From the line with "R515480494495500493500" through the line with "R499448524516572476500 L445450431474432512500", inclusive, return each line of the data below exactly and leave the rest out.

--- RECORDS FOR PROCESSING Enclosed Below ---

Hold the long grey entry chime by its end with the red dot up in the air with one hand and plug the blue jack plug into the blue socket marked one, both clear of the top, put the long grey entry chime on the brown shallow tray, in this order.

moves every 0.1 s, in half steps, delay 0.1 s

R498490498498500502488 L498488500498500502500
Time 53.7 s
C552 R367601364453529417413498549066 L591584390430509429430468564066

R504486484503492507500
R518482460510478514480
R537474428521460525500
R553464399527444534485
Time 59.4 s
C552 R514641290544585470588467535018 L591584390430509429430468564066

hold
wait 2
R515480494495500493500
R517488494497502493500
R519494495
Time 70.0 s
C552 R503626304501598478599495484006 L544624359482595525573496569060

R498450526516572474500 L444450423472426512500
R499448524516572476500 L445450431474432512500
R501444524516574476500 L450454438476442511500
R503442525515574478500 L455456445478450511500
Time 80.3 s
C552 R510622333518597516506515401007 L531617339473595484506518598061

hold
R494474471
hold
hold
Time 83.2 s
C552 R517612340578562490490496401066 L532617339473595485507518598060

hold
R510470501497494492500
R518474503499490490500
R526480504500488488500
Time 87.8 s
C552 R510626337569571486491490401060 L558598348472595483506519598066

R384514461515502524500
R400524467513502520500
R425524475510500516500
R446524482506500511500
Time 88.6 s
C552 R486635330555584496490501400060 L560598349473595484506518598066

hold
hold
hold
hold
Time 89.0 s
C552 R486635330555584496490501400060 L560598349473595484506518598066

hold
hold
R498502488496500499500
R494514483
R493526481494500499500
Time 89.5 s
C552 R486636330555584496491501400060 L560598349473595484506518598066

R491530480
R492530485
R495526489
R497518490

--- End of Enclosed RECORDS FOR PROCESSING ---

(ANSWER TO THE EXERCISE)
R515480494495500493500
R517488494497502493500
R519494495
Time 70.0 s
C552 R503626304501598478599495484006 L544624359482595525573496569060

R498450526516572474500 L444450423472426512500
R499448524516572476500 L445450431474432512500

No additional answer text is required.